The goal of the project was to compare the accuracy achieved by different machine learning models designed for sensor-data-based emotion recognition; specifically, physiological (heart rate, temperature) and behavioral (arm movement, hand movement, tone of voice) parameters were considered for classification purposes.
Four emotions were considered:
- Happiness
- Sadness
- Anger
- Fear
The machine learning models employed were:
- Decision tree
- Multilayer perceptron (MLP)
- Residual neural network (ResNet)
- Convolutional neural network (CNN)
- Long short-term memory (LSTM)
- Long short-term memory bidirezionale (BiLSTM)
- Long short-term memory con tre layer (3-layer LSTM)
- Convolutional neural network + Long short-term memory (CNN LSTM)

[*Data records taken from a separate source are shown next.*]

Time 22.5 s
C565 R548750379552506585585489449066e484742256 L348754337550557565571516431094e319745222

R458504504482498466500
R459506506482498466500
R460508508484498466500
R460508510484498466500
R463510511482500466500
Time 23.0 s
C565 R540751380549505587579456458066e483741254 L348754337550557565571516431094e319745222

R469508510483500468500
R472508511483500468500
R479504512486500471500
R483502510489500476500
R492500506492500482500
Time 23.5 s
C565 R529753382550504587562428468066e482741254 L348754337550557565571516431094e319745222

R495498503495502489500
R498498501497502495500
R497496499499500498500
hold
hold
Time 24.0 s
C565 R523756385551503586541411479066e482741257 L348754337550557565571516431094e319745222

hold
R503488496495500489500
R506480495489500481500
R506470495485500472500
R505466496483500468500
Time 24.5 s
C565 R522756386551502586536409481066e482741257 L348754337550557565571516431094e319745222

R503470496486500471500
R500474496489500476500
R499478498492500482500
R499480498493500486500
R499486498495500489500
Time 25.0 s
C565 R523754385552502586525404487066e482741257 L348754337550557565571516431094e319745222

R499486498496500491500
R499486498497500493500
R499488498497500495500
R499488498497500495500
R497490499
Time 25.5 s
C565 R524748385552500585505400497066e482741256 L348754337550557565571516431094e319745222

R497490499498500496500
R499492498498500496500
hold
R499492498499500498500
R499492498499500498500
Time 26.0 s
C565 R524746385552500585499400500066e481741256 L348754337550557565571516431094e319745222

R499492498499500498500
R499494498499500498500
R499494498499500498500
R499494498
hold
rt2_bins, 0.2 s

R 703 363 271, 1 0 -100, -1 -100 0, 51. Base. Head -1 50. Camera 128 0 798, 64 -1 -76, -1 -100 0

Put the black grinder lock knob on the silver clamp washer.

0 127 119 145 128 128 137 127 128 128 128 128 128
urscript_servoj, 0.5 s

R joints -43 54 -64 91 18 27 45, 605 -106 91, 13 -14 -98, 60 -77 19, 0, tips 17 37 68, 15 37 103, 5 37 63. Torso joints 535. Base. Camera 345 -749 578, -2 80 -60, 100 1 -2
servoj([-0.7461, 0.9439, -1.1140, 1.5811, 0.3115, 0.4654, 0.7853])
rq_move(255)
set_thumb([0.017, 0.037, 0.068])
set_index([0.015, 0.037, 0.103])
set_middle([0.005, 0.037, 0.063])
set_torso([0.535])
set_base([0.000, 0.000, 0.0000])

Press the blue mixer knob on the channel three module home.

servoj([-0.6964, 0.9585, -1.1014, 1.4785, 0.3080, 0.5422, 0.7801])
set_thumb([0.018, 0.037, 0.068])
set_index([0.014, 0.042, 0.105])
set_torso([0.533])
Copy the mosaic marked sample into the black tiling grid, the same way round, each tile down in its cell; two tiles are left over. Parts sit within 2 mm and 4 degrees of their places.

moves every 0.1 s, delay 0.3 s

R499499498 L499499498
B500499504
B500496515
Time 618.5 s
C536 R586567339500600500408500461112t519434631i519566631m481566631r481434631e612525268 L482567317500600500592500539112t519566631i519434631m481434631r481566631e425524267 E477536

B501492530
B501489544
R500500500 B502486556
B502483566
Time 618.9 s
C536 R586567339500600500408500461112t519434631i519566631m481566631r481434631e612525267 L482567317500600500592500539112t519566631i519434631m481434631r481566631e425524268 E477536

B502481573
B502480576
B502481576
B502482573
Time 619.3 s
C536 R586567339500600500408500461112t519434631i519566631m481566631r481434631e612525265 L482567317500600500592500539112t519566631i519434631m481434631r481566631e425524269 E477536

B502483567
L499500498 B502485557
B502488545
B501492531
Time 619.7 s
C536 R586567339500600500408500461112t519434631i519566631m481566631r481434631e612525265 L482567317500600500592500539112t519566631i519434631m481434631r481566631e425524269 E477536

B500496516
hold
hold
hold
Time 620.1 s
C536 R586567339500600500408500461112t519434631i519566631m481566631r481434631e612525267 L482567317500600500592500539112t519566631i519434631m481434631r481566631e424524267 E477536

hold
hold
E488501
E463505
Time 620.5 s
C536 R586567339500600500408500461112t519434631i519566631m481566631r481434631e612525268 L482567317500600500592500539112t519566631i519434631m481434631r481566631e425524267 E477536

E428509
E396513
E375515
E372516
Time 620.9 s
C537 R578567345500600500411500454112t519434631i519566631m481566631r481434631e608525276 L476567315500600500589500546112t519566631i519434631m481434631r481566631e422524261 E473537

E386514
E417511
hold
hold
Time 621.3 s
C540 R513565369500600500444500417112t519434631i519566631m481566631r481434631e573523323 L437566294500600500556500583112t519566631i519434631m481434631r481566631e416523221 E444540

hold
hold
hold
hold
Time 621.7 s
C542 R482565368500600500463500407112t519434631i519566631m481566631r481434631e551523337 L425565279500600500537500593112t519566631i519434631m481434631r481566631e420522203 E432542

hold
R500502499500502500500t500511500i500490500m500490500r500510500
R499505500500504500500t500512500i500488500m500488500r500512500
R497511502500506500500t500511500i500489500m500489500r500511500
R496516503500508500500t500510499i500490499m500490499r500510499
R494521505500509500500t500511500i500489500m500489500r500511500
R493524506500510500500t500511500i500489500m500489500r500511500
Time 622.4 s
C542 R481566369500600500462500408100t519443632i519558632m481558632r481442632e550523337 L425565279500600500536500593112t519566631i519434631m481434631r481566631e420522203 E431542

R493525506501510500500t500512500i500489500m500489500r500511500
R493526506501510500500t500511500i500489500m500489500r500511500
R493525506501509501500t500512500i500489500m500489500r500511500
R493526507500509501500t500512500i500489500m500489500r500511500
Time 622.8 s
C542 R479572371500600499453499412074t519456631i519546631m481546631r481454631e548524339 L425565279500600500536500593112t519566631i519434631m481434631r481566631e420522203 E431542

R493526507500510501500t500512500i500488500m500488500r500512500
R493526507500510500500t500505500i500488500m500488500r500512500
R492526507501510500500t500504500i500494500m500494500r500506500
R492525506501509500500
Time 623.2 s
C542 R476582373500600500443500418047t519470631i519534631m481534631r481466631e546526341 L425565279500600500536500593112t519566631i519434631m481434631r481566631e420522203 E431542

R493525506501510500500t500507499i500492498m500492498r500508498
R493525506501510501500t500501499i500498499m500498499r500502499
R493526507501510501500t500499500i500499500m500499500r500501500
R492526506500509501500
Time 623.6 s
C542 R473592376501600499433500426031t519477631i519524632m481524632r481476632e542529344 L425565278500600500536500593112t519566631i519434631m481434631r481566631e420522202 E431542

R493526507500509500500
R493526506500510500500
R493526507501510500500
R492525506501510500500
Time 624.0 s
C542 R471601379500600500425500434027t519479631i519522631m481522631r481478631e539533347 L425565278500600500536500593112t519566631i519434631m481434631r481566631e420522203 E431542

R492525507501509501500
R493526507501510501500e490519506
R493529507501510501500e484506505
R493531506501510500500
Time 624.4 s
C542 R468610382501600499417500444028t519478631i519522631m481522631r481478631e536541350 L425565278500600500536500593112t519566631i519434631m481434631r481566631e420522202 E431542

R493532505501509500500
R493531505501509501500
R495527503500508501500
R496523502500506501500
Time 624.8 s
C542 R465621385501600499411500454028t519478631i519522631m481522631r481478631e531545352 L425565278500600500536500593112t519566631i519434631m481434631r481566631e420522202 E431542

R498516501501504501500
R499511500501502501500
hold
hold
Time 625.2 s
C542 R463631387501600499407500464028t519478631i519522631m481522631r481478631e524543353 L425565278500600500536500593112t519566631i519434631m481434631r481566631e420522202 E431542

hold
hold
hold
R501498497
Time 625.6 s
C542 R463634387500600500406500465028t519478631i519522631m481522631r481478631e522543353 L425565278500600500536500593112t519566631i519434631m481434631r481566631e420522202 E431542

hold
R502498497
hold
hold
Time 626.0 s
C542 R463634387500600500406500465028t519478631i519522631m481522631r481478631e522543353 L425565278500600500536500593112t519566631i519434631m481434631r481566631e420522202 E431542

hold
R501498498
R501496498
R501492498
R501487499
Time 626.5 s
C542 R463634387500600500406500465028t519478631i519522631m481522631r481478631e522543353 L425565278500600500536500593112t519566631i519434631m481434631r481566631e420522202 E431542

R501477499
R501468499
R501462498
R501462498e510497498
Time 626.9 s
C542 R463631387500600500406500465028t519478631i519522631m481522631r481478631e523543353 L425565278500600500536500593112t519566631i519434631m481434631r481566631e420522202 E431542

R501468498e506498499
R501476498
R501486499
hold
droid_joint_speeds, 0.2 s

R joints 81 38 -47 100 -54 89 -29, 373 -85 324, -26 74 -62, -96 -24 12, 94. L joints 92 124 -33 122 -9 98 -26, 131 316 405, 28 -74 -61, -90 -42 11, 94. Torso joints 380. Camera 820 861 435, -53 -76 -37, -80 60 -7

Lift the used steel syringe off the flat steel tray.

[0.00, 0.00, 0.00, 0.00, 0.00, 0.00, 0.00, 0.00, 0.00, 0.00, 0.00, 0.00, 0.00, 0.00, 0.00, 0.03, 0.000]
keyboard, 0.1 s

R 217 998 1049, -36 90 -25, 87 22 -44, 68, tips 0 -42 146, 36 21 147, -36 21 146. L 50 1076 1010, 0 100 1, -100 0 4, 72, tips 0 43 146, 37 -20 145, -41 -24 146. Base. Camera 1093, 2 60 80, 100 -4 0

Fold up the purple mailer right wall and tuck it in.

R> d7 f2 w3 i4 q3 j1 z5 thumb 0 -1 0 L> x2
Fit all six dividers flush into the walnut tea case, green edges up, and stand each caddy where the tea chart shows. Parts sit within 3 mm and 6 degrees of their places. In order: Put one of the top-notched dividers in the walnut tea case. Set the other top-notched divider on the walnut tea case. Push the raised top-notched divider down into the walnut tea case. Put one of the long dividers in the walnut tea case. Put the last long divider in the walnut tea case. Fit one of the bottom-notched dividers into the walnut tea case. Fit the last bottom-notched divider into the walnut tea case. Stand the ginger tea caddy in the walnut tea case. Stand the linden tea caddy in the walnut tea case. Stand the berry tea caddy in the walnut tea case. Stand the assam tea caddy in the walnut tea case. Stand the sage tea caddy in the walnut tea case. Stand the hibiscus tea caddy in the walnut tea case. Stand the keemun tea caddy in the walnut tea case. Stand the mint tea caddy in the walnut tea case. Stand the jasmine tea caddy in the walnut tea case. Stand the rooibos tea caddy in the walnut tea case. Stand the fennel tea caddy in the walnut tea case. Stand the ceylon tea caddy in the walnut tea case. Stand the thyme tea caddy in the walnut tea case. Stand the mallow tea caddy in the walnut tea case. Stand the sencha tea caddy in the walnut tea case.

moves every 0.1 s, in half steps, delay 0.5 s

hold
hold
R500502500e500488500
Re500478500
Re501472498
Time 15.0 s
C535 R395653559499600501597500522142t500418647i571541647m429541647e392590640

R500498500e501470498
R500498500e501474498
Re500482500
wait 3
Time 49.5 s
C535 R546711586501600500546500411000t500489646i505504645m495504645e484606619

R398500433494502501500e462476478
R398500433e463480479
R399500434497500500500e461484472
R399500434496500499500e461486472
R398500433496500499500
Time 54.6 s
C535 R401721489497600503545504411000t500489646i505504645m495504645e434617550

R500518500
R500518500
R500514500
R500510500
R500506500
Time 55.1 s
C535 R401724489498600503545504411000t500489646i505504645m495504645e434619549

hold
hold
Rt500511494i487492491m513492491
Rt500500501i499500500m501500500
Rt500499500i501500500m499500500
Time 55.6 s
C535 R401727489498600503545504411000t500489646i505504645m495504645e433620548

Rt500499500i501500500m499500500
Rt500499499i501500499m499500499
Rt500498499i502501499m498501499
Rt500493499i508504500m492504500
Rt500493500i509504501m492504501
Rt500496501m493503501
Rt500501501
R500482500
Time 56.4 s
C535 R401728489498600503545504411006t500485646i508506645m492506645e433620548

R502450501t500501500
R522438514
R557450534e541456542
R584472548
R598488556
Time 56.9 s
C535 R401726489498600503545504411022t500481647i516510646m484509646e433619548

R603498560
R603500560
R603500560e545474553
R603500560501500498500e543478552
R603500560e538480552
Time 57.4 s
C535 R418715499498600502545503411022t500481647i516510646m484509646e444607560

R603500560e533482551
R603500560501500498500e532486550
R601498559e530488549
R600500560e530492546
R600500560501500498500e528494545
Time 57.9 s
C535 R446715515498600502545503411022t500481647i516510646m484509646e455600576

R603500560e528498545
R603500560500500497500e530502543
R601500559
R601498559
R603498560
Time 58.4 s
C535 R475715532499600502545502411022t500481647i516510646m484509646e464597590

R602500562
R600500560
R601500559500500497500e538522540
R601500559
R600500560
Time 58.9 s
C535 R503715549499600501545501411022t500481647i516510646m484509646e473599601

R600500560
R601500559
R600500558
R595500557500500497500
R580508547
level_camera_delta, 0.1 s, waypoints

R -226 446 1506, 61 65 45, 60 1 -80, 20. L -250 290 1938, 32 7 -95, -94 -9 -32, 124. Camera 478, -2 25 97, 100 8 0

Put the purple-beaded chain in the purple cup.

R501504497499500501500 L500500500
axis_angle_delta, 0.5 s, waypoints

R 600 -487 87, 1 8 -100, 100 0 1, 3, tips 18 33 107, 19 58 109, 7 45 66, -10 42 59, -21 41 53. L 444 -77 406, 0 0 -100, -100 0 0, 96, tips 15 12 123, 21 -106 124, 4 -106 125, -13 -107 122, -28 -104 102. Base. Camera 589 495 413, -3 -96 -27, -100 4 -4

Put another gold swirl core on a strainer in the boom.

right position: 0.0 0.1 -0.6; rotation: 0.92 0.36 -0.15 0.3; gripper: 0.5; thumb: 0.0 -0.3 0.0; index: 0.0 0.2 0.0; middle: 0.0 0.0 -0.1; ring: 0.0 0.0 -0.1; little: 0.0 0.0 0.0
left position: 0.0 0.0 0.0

Different configurations were implemented for each type of machine learning model, each with a different strategy for data normalization and a different dataset for training. The machine learning model that achieved the highest accuracy was the decision tree with a value of 91.47%.
The project directory was divided as follows:
- datasets, containing the datasets used;
- er_utils, which constitutes a package with utility functions;
- logs, within which are the outputs produced by the source execution, so that they can always be consulted and compared with ease;
- models, within which are the patterns resulting from the training of neural networks;
- src, containing the source code of the implemented models -- in particular, directories named after a machine learning model have various configurations of that model within them.